Yves Tumor – Praise A Lord Who Chews But Which Does Not Consume – Indiepoprock.fr
Le nouvel album d'Yves Tumor confirme l'avènement d'un nouveau sorcier de la production efficace.
La sortie de « Heaven To A tortured Mind » en 2020 avait consacré l’entrée d’Yves Tumor dans le monde d’une pop plus directe après des débuts expérimentaux. Mais, avouons-le, c’était aussi un album qui faisait du bien à écouter dans le contexte de sa publication puisque celui-ci est paru en plein confinement. Et, avec son côté extravagant, extraverti, hyper-vitaminé, un peu trop tout, avec une production clinquante, avec textures electro en fond, grosses guitares ronflantes et vocaux en featurings venus tout droit du r’n’b, cet album était un vrai plaisir de compensation pour tout ce qui ne nous était pas permis à l’époque. Pour autant, même à posteriori, même si on peut considérer qu’Yves Tumor s’était donné les moyens de devenir une grosse machine efficace avec l’ambition avouée d’écrire des tubes, ce disque n’est pas de ceux qu’on renie.
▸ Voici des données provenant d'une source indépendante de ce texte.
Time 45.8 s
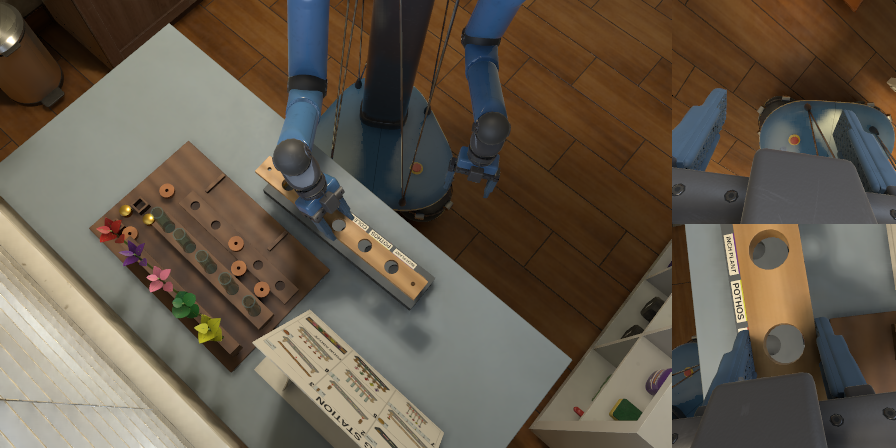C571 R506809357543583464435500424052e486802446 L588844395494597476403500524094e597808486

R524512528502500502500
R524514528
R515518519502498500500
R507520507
Car « Heaven To A Tortured Mind », reste l’album d’un érudit doué plutôt habile pour faire cohabiter des sonorités qui se regardent souvent en chiens de faïence.
Aujourd’hui, « Praise A Lord… » vient confirmer qu’on a eu raison de ne pas rester bloqués derrière les barrières du bon goût et d’accepter Yves Tumor tout entier, avec ses outrances et ses ambitions commerciales assumées. Côté production, ça tape fort, avec un mur du son impressionnant où se croisent guitares sorties tout droit du hard-fm (Meteora Blues), batterie survoltée (Heaven Surrounds Us Like A Hood), des synthés et des cordes (Ebony Eye), et plus encore. Alors des esprits chagrins diront que de tels moyens mis en oeuvre à la production ne peuvent pas laisser de place à l’émotion ou à une véritable incarnation. Or, précisément, s’il est un aspect sur lequel Yves Tumor a encore franchi un cap, c’est dans celui de l’écriture.
Ainsi, au-delà de son côté rutilant, « Praise A Lord… » est un album dans lequel pop psyché, soul, rock et r’n’b s’entrelacent sans que domine un sentiment de trop plein, ce qui n’est pas un mince exploit. Après un début haletant et sexuel à souhait sur God Is A Circle, rythmé par un sample de gémissements en pleins ébats, Lovely Sewer enchaîne avec une dynamique pop impeccable, parfaitement portée par la voix féminine invitée. Plus loin, avec Parody, Yves Tumor offre une respiration avec une ballade psyché réhaussée d’effets épiques, Operator repart de plus belle avec une dynamique qui enfle encore et encore, et la fin d’album alterne entre petite bombe pop (Echolalia), groove impeccable (Fear Evil Like Fire) et final en feu d’artifice (Ebony Eye). C’est bien simple, « Praise A Lord… » contient tous les éléments pour fair fuir au départ un fan de pop indé pour finir par le prendre dans ses filets et ne plus le lâcher. C’est ce qu’on appelle le brio.